ICICI has identified operational PPP projects with capex of US$10.44 billion and a further US$44.3 billion currently under construction, suggesting a healthy pipeline of future investments. And to incentivise investment the government lowered withholding tax on income earned through these bonds from the normal 20 per cent to five per cent.  

Under law the fund can only lend to mature public-private partnership (PPP) concessions already in their first year of operation; this restriction inevitably curtails the returns it can expect to yield.

Vinod Kothari, an accountant in India, said that funds like Infradebt will aim for returns of around 10.5 per cent to 11 per cent. As project cashflows will be in rupees, the fund will need to take out currency hedges at a cost of around five to six per cent.

“That still leaves a rate of return of four to five per cent in US dollars, which, I think is quite impressive,” he added.

A lawyer with an international law firm is not convinced. “Given the nature of the underlying asset, by sticking money on deposit in India you are close to what an IDF can deliver with a lot more security”.

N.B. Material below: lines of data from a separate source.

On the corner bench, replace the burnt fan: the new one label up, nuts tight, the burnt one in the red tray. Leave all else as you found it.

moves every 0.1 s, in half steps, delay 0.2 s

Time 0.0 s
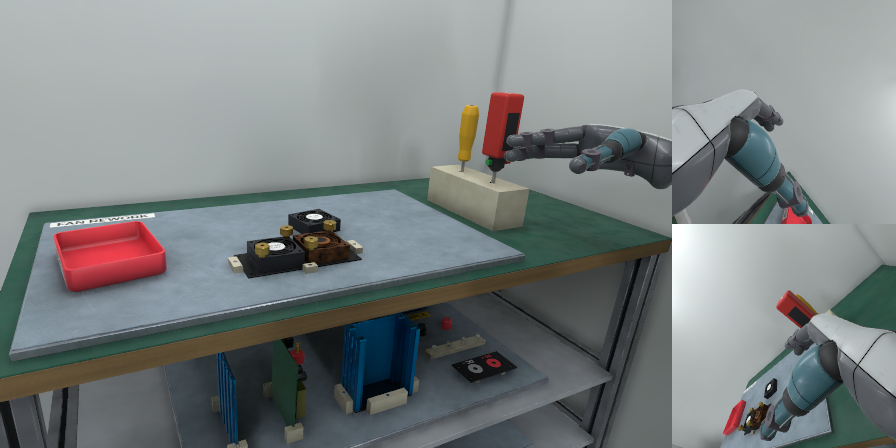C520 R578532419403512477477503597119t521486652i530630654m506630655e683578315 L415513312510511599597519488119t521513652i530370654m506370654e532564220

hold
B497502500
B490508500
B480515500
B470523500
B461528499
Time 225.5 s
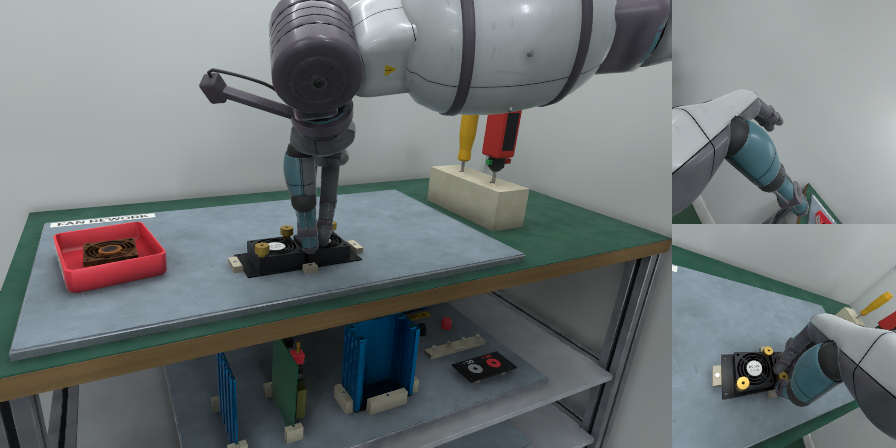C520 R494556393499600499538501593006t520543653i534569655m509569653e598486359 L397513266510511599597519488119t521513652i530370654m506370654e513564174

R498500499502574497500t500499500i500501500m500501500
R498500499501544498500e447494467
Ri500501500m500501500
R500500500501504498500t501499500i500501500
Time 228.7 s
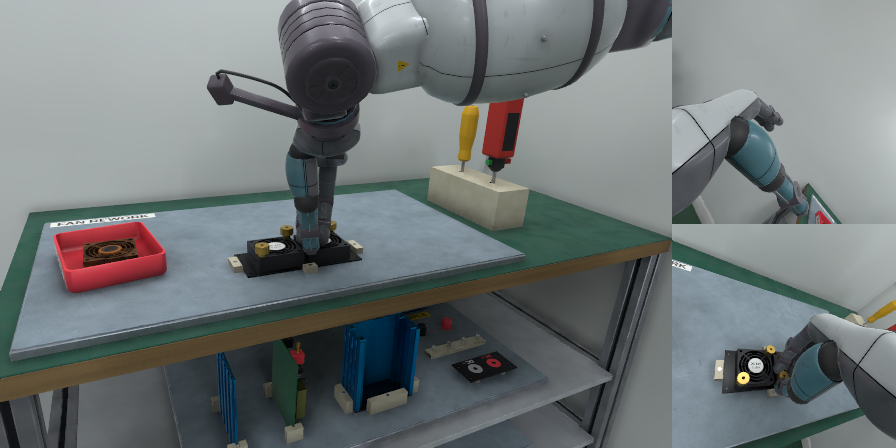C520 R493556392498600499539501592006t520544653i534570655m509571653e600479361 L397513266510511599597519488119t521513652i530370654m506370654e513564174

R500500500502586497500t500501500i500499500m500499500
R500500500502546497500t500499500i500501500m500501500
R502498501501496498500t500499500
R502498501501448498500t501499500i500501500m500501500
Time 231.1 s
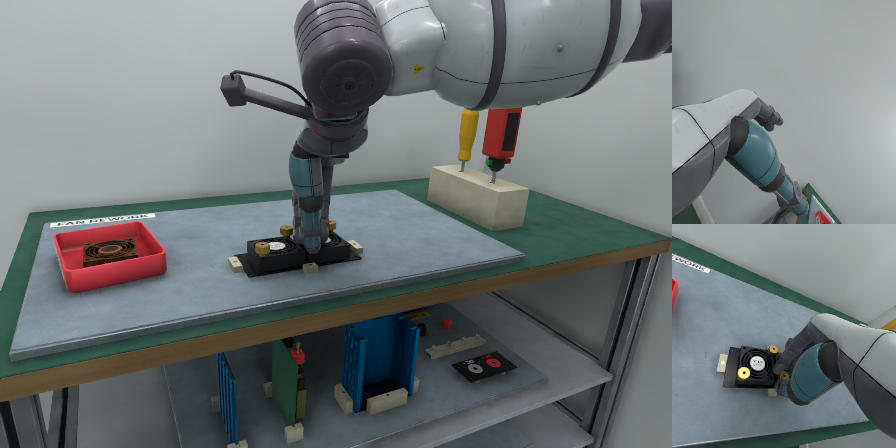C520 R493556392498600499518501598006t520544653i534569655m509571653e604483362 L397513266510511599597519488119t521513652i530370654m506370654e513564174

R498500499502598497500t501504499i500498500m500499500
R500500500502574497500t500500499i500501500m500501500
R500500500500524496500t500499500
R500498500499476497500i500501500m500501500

Bonds have a three-year lock-in but during this period non-resident investors can trade among themselves. Yet as they are unlisted, a question mark hangs over who will operate any over-the-counter trading; and so unless the manager assumes this responsibility liquidity is likely to be minimal.

A survey of the Indian corporate bond market, by way of comparison, provides little reason for optimism. According to analysts IFMR Capital there is an “absence of secondary markets for corporate bonds in India”, while the wholesale debt market – which covers a variety of instruments such as treasury bills, public sector bonds, loans, mutual trust units and securitised debt – has notably failed to develop in recent years.

Yet as the fund will target institutional investors, who tend to follow a buy-and-hold strategy to match their long-dated liabilities, this issue of liquidity could be a red herring. But without market makers or brokers, there is little to convince foreign investors they can exit in the not unimaginable scenario of a considerable depreciation of the rupee.

Volatility in the rupee as measured against US dollar, 2008 - 2012

The travails of India-focused infrastructure equity funds opens a window on how fundraising might pan out. That the majority of vehicles launched since 2009 have failed to meet their target (with the notable exception of the Macquarie-SBI fund, which in any case largely invests in infrastructure companies rather than projects) does not bode well, and this presumably is in no small way linked to their dismal performance over the past five years compared to other kinds of investment funds. 

India infrastructure equity fundraising attempts since 2009

Macroeconomic factors that have hampered fundraising on the above funds could imaginably strike their IDF counterparts as well. Volatility in the rupee, economic slowdown and an unresolved nationwide power crisis have given investors the jitters over the last year, adding to the chill winds that from 2010 onwards blew across from Europe and America’s financial storm.

Returns on investment funds in India by sector average

This has merely compounded a sectoral problem, namely, the overleveraging of infrastructure companies. Delays to the coming on-stream of a large number of infrastructure developments started in the last two years – largely caused by log-jams in obtaining environmental clearance, land acquisition disputes and a lethargic bureaucracy – have meant many projects are not yet generating revenues.

In turn, developer capital remains locked up in pre-operational stages assets. This is problematic as sponsors must contribute a minimum 30 per cent of NBFC IDF’s equity. Until the emergence of a buoyant secondary market in infrastructure assets, some industry figures say that solutions for debt financing are a distraction when there may not be enough sponsor equity to launch projects in the first place.